Beberapa mekanisme dapat mendasari terjadinya gejala depresi dalam penelitian
ini. Steroid gonadal berfungsi sebagai neuromodulator utama yang mengubah aktivitas
sistem neurotransmiter sistem saraf pusat, yang berdampak pada regulasi mood dan
gangguan mood. Dengan adanya efek neuromodulator steroid gonadal dan absennya
kadar hormon abnormal pada wanita depresi paska melahirkan, keadaan depresi tersebut
dapat menunjukkan terjadinya suatu defisiensi homeostasis yaitu kegagalan untuk
berkompensasi terhadap perubahan neuroregulatori yang dipicu oleh perubahan kadar
steroid gonadal yang besar (tetapi normal)-atau menunjukkan suatu perubahan signal
steroid intraseluler.
Satu abstrak penelitian tentang faktor risiko hormonal pada wanita paska
melahirkan mendapat hasil bahwa kadar progesteron paska melahirkan dan kadar
prolaktin antenatal berhubungan bermakna dengan kejadian depresi paska melahirkan
pada 6 bulan. Wanita dengan kadar progesteron rendah pada masa segera setelah
melahirkan cenderung mengalami depresi pada 6 bulan paska melahirkan.

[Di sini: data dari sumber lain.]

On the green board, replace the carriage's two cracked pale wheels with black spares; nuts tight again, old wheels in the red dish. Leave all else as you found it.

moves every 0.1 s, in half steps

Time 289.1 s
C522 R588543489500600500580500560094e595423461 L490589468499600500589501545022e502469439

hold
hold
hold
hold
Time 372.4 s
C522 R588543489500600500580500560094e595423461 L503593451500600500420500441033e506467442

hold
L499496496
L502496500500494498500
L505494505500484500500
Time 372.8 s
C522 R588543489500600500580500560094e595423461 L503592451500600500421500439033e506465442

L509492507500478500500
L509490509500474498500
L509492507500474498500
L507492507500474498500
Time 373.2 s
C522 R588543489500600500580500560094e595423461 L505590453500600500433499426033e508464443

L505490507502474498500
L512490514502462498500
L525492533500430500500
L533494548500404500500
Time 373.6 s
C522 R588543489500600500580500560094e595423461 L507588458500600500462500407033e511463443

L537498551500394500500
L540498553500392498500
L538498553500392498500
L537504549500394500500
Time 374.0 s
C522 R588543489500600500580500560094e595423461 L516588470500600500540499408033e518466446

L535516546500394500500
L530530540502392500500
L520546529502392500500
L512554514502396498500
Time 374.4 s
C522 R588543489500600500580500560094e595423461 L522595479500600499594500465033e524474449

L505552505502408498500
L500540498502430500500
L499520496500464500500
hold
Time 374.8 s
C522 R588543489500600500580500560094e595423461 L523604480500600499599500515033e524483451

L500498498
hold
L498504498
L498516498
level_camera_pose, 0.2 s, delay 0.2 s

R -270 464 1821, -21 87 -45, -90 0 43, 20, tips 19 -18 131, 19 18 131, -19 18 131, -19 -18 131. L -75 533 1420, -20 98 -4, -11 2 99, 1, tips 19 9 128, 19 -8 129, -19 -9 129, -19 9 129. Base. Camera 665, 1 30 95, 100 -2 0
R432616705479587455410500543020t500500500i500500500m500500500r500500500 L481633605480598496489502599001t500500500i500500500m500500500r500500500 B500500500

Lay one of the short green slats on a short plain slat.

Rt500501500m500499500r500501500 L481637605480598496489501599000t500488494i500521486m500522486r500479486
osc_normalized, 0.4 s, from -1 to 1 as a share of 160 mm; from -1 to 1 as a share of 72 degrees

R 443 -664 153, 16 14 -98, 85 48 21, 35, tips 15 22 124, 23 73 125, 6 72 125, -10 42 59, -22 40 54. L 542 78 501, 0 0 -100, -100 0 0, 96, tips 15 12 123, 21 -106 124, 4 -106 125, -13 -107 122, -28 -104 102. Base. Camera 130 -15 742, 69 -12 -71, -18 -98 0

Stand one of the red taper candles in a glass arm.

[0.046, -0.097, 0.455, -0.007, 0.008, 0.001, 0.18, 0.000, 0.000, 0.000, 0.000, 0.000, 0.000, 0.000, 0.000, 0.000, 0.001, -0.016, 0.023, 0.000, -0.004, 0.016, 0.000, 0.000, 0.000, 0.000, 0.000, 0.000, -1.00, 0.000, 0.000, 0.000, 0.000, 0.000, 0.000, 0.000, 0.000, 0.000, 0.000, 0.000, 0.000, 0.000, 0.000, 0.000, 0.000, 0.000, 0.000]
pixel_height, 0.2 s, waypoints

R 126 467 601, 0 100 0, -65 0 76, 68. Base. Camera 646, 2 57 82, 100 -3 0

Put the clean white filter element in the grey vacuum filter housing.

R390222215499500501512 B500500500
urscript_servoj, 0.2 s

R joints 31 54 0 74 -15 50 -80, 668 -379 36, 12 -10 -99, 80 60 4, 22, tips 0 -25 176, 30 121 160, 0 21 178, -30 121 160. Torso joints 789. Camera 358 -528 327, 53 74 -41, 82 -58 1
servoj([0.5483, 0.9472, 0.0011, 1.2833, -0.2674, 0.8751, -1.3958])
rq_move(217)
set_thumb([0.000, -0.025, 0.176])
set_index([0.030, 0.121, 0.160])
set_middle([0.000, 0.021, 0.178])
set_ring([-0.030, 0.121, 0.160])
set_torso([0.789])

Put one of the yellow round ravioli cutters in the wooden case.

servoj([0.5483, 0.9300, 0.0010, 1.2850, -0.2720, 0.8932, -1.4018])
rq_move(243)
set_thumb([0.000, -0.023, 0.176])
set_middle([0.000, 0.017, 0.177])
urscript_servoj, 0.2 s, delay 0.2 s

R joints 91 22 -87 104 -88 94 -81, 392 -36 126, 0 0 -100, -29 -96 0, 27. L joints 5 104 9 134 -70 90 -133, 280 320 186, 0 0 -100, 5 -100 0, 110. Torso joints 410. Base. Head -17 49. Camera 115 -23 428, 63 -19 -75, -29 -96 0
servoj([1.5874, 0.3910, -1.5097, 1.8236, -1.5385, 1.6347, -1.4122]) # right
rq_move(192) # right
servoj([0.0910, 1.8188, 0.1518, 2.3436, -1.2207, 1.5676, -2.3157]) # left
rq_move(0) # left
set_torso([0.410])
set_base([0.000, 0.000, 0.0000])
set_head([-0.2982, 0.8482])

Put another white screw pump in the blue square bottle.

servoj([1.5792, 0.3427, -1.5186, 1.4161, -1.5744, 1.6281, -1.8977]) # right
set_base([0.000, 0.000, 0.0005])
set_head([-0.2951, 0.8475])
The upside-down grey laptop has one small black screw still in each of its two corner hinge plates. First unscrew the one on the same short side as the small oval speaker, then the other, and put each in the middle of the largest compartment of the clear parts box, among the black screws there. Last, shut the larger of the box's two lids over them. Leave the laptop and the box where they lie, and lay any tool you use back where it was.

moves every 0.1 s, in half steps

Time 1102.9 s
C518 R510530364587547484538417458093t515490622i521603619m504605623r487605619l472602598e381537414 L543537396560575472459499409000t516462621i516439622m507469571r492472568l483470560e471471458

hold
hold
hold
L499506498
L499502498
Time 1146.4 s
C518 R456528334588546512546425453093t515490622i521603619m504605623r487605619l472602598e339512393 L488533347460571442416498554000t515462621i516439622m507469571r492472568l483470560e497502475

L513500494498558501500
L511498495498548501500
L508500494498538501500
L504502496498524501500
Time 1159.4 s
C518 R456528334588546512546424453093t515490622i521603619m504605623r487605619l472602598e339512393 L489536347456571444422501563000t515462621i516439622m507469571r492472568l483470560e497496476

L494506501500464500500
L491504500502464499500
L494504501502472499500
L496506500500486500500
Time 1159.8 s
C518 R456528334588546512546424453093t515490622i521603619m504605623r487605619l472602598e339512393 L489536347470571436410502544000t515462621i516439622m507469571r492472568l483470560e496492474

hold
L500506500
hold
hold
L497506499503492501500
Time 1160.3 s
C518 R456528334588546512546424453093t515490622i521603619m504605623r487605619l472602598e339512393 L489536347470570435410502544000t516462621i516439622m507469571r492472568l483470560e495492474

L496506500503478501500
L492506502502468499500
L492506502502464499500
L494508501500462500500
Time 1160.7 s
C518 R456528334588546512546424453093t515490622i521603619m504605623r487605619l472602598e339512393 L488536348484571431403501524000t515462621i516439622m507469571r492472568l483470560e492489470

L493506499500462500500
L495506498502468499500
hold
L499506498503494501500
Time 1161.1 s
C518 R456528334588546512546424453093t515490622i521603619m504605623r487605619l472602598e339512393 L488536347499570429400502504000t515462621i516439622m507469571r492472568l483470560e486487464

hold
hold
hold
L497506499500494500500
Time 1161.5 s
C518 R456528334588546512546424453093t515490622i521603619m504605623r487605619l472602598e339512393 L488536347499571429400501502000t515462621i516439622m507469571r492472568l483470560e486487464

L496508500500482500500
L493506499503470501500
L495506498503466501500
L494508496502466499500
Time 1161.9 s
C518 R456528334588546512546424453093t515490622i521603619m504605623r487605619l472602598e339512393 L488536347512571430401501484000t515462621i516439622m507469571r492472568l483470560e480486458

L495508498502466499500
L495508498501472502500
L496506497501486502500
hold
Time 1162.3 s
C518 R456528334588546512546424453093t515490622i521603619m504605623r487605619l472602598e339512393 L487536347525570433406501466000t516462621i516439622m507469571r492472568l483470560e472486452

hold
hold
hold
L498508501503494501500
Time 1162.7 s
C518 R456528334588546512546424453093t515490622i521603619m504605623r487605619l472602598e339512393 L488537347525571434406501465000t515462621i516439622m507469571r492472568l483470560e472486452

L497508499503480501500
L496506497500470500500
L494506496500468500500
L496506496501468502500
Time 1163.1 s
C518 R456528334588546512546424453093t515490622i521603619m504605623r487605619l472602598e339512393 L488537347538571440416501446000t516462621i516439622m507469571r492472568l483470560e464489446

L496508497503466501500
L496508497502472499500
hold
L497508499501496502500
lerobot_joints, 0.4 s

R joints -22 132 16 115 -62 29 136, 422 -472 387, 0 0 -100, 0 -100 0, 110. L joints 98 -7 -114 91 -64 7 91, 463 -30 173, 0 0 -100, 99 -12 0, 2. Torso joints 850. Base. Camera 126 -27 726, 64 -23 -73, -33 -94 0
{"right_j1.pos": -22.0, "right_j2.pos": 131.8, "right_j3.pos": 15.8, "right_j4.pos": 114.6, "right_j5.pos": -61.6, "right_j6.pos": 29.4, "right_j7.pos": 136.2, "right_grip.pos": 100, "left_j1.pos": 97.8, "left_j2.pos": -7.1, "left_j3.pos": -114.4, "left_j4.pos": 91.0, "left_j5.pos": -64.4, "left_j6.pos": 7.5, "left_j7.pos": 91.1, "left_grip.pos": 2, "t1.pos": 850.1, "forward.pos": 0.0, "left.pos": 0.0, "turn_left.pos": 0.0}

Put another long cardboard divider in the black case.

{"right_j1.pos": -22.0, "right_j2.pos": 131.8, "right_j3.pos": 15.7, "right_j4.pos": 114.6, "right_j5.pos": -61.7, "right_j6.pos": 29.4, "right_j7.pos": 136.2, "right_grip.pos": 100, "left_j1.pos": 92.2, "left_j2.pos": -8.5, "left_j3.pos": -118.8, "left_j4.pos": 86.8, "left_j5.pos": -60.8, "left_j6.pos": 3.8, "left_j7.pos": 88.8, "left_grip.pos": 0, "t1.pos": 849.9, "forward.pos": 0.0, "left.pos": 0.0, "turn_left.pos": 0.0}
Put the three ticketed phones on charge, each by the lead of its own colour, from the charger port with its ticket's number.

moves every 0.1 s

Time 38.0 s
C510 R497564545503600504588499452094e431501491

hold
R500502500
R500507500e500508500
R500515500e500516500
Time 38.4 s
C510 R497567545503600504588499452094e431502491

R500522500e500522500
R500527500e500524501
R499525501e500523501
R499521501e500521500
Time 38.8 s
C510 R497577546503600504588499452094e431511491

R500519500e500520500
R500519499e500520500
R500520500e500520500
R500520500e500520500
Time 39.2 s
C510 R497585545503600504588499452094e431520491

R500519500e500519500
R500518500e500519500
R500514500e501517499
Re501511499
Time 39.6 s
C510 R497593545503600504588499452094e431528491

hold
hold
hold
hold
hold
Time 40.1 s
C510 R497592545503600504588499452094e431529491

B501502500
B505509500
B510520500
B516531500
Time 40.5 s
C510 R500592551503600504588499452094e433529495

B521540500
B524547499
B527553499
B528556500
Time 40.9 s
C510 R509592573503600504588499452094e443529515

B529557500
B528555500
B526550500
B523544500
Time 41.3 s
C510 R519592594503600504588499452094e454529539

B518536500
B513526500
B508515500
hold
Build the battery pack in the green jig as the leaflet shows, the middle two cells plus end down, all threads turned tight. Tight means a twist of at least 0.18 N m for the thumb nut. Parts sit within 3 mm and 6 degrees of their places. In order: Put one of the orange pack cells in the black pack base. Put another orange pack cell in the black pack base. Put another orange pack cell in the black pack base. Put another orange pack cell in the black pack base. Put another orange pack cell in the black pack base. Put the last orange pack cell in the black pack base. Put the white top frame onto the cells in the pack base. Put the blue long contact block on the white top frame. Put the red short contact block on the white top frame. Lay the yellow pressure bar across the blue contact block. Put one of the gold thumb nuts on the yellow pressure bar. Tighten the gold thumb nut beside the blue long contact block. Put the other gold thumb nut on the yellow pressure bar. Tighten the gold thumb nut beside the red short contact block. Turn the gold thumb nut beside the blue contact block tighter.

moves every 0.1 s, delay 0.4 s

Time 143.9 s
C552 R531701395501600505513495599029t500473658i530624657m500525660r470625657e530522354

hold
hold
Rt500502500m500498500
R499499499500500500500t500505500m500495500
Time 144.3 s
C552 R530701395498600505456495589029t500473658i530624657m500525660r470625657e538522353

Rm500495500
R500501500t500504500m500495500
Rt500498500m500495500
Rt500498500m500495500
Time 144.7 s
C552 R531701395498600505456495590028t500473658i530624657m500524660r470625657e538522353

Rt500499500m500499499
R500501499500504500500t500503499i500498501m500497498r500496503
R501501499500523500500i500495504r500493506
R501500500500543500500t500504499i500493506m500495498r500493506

Hasil penelitian di atas berlawanan dengan hasil penelitian sebelumnya oleh
Abou-Saleh et al tahun 1998. Penelitian ini menyebutkan bahwa wanita paska melahirkan
memiliki kadar kortisol, prolaktin, tiroksin, dan estrogen yang lebih tinggi bermakna
dibandingkan wanita non puerperal. Wanita depresi paska melahirkan memiliki kadar
prolaktin plasma yang lebih rendah bermakna dibandingkan wanita non depresi paska
melahirkan. Wanita yang mengalami depresi dalam 6-10 minggu setelah melahirkan
memiliki kadar prolaktin plasma lebih rendah dan kadar progesteron lebih tinggi
bermakna dibandingkan wanita non depresi. Kadar tiroksin lebih tinggi memprediksi
gejala yang lebih berat, sedang kadar progesteron yang lebih tinggi dan kadar prolaktin
yang lebih rendah memprediksi terjadinya depresi 6-10 minggu paska melahirkan.
Terdapat hipotesis lain bahwa penurunan konsentrasi Corticothropine-Releasing
Hormone (CRH) dalam beberapa jam paska melahirkan mungkin berperan dalam
terjadinya depresi paska melahirkan. Tetapi hal ini berlawanan dengan data yang telah
ada yang menyatakan bahwa pada pasien-pasien depresi terjadi hipersekresi CRH di
sistem saraf pusat.
21
Satu abstrak penelitian menyatakan bahwa terjadi perubahan dramatis pada sistem
Hipotalamus-Pituitari-Adrenal (HPA) dalam masa transisi dari kehamilan menuju paska
melahirkan. Hasil dari penelitian ini menunjukkan terjadinya disregulasi aksis HPA pada
wanita depresi paska melahirkan, yang tidak terjadi pada wanita non depresi paska
melahirkan. Pada wanita depresi paska melahirkan terdapat pola kadar ACTH yang
meningkat untuk menstimulasi kortisol yang lebih sedikit, yang menyerupai kejadian
pada wanita yang mengalami stres awal. Pada wanita depresi paska melahirkan
didapatkan tidak ada hubungan antara kadar ACTH dan kortisol, dimana kadar ACTH
wanita depresi paska melahirkan lebih tinggi dibandingkan wanita non depresi paska
melahirkan, sedang kadar kortisol wanita depresi paska melahirkan lebih rendah
dibandingkan wanita non depresi paska melahirkan. Pada wanita non depresi paska
melahirkan, kadar kortisol meningkat seiring peningkatan ACTH.